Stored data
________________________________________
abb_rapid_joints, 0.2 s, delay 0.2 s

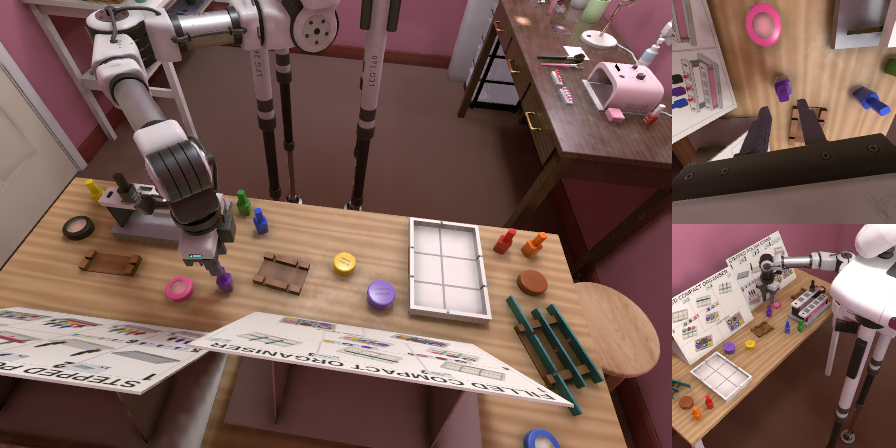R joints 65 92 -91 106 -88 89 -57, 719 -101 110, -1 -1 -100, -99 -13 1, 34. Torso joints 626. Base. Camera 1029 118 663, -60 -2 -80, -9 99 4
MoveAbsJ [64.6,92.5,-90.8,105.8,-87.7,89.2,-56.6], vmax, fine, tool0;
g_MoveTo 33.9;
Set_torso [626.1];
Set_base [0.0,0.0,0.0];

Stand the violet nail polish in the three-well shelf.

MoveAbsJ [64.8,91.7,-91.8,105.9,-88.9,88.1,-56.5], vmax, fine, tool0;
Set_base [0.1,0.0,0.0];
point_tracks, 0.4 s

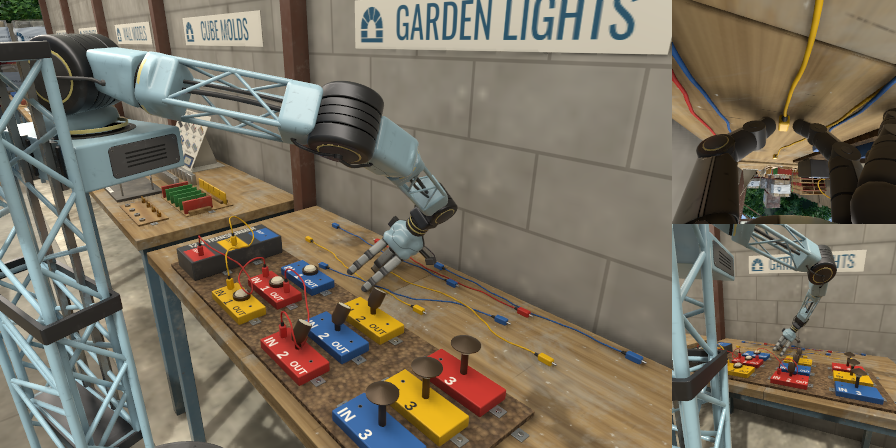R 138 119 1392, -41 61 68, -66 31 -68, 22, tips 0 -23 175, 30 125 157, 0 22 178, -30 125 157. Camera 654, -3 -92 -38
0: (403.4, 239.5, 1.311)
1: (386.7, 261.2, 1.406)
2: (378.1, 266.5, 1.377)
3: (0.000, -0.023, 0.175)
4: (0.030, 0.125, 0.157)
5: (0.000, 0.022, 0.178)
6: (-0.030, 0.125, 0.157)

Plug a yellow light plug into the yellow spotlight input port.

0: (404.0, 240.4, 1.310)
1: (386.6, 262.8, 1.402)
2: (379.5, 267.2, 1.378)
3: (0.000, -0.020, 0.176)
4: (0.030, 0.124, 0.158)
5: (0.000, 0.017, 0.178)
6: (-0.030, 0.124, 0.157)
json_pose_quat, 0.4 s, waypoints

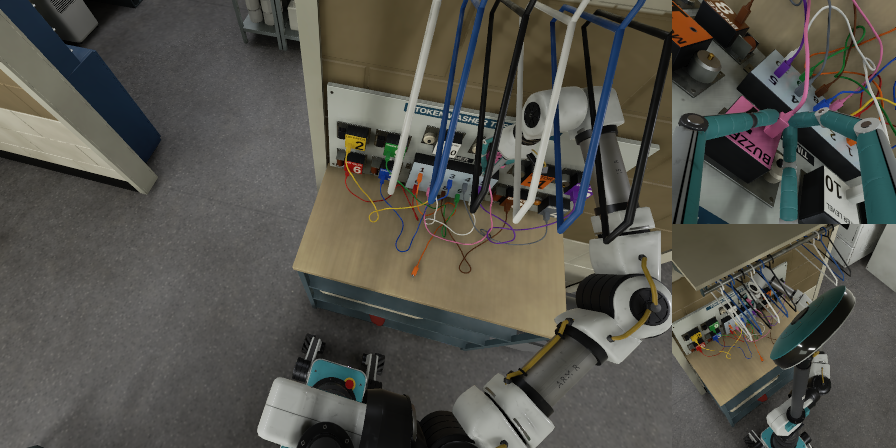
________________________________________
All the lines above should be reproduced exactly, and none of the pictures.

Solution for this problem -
abb_rapid_joints, 0.2 s, delay 0.2 s

R joints 65 92 -91 106 -88 89 -57, 719 -101 110, -1 -1 -100, -99 -13 1, 34. Torso joints 626. Base. Camera 1029 118 663, -60 -2 -80, -9 99 4
MoveAbsJ [64.6,92.5,-90.8,105.8,-87.7,89.2,-56.6], vmax, fine, tool0;
g_MoveTo 33.9;
Set_torso [626.1];
Set_base [0.0,0.0,0.0];

Stand the violet nail polish in the three-well shelf.

MoveAbsJ [64.8,91.7,-91.8,105.9,-88.9,88.1,-56.5], vmax, fine, tool0;
Set_base [0.1,0.0,0.0];
point_tracks, 0.4 s

R 138 119 1392, -41 61 68, -66 31 -68, 22, tips 0 -23 175, 30 125 157, 0 22 178, -30 125 157. Camera 654, -3 -92 -38
0: (403.4, 239.5, 1.311)
1: (386.7, 261.2, 1.406)
2: (378.1, 266.5, 1.377)
3: (0.000, -0.023, 0.175)
4: (0.030, 0.125, 0.157)
5: (0.000, 0.022, 0.178)
6: (-0.030, 0.125, 0.157)

Plug a yellow light plug into the yellow spotlight input port.

0: (404.0, 240.4, 1.310)
1: (386.6, 262.8, 1.402)
2: (379.5, 267.2, 1.378)
3: (0.000, -0.020, 0.176)
4: (0.030, 0.124, 0.158)
5: (0.000, 0.017, 0.178)
6: (-0.030, 0.124, 0.157)
json_pose_quat, 0.4 s, waypoints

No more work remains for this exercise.